6. Bölüm

838 237 80
                                    


O dönemin haberlerini aklına getirince Azra ile birçok yerde çekilmiş fotoğrafları olduğunu anımsıyordu. Dosya oldukça kabarıktı. Adamın karısı hayattaydı ve çoğu zaman yanında Azra'nın olduğunu biliyordu. Ayrıca bu genç kadını o adamla düşünmek de sinirlerine iyi gelmemişti. Nefes alışlarını derin ve uzun yapınca sakinleşti. Gereksiz tepkiler vermemeliydi.

Azra, sorudan rahatsız olsa da beklediğini belli etti. "Bazı davetlere benimle giderdi. Sevgilisi değildim. Hiç olmadım ama o böyle bir hava yaratmayı seviyordu."

"Yine de seni hapse attırdı öyle mi?"

"Kadın cinayetlerini büyük aşk olduğuna inanan erkekler işlemiyor mu? Şaşırtıcı değil. Ayrıca ben onun çizmek istediği imaja uyuyordum."

"Neydi o imaj?"

"Eğitimli, kültürlü, farklı sanat konularında konuşabilecek birikime sahip ve genç... Tam bir çapkın erkek havası yaratıyordu. Fakat farklı kadınlarla olmak tehlikeli olacağı için genelde benimle, nadiren de karısı ile görünüyordu."

"Ne kadar süre eşlik ettin ona?" 

"Dört yıl gibi bir süre içinde, gerek gördüğü sürece."

"Seni kullanmasına izin verdiğin için mi, yoksa bunların karşılığında para verdiği için mi?" Cümlesi bittiğinde soluk olan yüzünün biraz daha solduğunu fark etti. Üzülmüş gibiydi.

"Bu ağır oldu. Hayır bana para vermiyordu. Ben zaten iyi bir işe sahiptim. Beni tanıyordu. Bana şantaj yapabileceği imkânı da vardı. Çünkü babam onun en has adamıydı. Kirli işlerini bilen ve bunu ihbar etmediği için suç ortağı sayılan babam... Ben de doğal olarak çevresindeki en kullanılabilir ve bir yere kadar güvenilir kişiydim."

"Anlıyorum. Peki, güvenilir kişilerden biri nasıl oldu da onun için hiç yokmuş, hatta hiç yaşamamış gibi bir anda ortada bırakıldı?"

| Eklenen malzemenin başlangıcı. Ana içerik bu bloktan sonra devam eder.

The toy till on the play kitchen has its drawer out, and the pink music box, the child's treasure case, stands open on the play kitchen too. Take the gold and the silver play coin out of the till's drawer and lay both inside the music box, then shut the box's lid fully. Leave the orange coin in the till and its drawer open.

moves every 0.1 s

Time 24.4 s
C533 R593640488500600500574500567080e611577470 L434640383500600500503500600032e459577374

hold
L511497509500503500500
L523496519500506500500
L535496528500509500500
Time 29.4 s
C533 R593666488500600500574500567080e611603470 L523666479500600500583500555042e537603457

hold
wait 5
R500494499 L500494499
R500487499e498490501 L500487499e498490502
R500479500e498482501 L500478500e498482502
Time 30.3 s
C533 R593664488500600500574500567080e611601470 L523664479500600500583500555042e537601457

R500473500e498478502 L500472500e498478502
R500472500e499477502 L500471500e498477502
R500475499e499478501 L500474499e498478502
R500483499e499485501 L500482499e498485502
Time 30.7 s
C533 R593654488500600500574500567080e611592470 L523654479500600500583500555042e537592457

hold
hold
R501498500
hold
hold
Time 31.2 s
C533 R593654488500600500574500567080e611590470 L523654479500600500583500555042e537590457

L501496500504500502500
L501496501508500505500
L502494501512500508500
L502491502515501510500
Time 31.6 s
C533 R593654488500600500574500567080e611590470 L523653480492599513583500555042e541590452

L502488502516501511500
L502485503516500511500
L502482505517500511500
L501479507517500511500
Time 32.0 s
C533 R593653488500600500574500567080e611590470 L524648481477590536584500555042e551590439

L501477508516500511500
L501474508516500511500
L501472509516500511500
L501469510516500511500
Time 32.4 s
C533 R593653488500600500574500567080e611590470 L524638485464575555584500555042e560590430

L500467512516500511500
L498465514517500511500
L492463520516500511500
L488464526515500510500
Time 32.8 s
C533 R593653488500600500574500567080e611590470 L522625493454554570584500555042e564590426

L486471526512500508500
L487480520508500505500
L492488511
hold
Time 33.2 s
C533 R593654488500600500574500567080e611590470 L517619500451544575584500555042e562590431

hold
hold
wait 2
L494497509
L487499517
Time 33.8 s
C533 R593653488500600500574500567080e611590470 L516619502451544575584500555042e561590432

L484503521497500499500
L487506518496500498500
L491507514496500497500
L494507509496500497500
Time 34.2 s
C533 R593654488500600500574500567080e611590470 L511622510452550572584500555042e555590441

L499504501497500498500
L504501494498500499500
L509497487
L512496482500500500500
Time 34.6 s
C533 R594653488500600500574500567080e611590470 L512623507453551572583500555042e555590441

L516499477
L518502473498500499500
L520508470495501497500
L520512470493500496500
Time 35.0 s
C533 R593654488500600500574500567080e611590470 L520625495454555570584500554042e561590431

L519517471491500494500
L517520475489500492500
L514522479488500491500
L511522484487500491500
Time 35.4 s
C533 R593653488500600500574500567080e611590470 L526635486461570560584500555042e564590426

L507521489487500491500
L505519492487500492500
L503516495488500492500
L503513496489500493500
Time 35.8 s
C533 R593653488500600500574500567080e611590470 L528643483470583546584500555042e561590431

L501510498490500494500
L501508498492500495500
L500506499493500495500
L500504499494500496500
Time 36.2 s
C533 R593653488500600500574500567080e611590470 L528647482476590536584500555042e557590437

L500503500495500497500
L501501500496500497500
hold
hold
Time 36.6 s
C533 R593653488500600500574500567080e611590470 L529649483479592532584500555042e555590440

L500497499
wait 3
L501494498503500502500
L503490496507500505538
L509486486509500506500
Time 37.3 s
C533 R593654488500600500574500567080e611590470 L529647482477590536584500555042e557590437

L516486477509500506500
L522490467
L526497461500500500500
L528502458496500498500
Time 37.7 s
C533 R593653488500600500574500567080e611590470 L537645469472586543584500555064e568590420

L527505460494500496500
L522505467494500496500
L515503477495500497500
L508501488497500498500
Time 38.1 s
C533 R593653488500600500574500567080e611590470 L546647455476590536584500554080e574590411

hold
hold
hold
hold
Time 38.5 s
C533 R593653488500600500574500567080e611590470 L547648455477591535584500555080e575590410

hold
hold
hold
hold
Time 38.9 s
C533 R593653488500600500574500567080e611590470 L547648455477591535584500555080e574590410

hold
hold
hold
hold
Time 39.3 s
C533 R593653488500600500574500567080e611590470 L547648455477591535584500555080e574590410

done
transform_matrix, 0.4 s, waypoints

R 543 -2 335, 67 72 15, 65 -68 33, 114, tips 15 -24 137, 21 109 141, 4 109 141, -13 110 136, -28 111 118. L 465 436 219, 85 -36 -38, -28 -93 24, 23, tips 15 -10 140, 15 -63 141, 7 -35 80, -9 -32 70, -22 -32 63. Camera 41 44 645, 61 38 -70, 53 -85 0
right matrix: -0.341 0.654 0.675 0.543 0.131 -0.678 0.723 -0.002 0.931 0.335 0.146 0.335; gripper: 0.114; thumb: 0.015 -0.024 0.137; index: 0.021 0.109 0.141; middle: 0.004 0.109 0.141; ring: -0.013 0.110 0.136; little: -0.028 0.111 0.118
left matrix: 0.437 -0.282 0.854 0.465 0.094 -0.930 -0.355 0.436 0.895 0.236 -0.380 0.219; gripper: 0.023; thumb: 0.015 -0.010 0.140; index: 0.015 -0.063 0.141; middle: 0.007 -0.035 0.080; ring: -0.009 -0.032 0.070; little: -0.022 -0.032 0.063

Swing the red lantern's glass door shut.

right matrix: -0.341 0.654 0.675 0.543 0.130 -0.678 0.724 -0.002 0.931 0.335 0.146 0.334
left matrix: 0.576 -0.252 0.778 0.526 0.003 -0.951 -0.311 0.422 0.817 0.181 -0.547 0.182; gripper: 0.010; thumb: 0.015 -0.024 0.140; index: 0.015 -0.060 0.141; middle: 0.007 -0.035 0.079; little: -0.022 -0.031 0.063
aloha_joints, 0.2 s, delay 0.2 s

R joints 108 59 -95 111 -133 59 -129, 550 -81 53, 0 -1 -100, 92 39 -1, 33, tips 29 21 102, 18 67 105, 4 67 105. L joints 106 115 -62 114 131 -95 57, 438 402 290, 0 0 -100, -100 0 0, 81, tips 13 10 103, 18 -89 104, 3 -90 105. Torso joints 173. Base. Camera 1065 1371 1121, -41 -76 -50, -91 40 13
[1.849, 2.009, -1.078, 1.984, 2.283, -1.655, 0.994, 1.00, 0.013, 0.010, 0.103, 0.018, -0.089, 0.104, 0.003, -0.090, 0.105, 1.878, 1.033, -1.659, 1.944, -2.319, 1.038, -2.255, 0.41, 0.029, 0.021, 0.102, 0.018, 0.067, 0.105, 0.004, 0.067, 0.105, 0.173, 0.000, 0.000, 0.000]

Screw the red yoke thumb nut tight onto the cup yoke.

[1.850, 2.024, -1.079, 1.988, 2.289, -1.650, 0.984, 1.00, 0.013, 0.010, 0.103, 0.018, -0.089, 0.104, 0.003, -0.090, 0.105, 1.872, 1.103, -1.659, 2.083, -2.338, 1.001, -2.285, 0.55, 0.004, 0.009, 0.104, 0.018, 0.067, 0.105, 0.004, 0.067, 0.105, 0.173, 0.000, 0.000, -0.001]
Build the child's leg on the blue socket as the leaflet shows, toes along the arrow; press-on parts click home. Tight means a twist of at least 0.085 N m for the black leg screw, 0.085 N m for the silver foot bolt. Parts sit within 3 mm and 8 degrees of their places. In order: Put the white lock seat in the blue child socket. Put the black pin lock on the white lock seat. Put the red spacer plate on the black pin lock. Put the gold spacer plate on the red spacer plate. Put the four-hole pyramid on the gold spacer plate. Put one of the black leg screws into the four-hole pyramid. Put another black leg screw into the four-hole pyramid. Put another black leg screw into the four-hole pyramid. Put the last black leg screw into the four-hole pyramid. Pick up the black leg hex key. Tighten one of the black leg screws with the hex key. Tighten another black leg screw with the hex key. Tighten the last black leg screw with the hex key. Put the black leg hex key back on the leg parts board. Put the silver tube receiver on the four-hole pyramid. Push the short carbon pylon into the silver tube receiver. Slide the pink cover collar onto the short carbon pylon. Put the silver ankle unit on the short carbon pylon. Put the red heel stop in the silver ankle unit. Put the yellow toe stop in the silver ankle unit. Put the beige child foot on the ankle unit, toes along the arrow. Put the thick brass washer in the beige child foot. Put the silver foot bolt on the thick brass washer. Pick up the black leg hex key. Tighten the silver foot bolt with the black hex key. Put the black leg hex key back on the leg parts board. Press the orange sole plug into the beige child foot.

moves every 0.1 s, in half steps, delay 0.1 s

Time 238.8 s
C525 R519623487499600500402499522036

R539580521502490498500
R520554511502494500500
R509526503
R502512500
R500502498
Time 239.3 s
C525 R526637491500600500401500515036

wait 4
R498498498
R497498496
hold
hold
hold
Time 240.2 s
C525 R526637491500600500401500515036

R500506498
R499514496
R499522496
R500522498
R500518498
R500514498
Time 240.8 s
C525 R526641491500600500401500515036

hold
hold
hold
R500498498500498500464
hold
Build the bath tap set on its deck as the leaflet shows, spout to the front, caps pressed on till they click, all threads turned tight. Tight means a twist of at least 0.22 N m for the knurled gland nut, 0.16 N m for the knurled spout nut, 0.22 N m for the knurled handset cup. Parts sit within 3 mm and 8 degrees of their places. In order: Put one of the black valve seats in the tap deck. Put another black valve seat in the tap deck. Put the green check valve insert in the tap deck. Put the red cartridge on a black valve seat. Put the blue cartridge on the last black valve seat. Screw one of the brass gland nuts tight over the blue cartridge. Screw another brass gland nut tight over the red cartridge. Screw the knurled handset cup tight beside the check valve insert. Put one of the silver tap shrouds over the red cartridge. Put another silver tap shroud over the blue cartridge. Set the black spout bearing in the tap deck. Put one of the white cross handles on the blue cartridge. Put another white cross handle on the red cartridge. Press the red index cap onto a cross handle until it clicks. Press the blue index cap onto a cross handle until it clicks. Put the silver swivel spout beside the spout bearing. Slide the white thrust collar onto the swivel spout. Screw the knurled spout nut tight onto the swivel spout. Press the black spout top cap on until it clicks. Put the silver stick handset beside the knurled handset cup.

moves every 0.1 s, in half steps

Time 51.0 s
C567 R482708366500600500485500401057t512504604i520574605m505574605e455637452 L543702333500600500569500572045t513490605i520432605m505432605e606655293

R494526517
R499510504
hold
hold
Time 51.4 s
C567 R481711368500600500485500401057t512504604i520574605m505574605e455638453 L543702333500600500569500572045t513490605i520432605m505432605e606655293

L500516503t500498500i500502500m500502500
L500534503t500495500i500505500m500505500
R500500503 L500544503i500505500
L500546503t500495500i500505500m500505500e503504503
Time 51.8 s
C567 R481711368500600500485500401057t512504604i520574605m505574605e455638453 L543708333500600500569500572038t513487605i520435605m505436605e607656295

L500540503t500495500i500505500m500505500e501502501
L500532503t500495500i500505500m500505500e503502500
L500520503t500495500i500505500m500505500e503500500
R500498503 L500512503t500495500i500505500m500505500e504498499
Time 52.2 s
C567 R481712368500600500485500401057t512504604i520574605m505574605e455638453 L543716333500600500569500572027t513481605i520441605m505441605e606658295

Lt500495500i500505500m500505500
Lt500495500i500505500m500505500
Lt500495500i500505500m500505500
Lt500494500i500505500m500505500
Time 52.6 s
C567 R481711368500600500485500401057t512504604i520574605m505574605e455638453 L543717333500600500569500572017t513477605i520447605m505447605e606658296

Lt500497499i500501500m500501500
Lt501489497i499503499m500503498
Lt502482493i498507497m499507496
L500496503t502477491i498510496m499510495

"Çünkü onu kızdıracak şeyler yapacağımı anladı."

"Nasıl?"

"Yaptığı kirli işleri biliyordum. Gerçi uyuşturucu bana bile sürpriz oldu. Kaçakçılık onun gözü kapalı yaptığı işti. İhbar işe yaramazdı. Öyle sağlam yerlere sırtını dayamıştı ki kendi arabasında yakalasalar, başkasınındır bu mal diyecek kadar kollayan polisler, hakimler, savcılar vardı." Karşısındakinin de savcı olduğunu hatırlayıp bir an korku ile baktı. "Hepiniz bir değilsiniz."

Genç kadının yüzündeki korkulu ifadeyi hemen silmek istedi. "Biliyorum ve kızmadım. Zaten böyle olmasa bunca yıldır rahatça hareket edemezdi."

"Eğer yardımcı olmanız başınızı ağrıtacaksa şimdiden söyleyebilirsiniz. Başka birini bulurum."

"Benim başım kolay ağrımaz."

Azra, onun cümlesindeki rahatlığı hafif bir tebessümle karşıladı. Sanki Teoman'ın gücünü bilmiyor ya da önemsemiyor gibiydi.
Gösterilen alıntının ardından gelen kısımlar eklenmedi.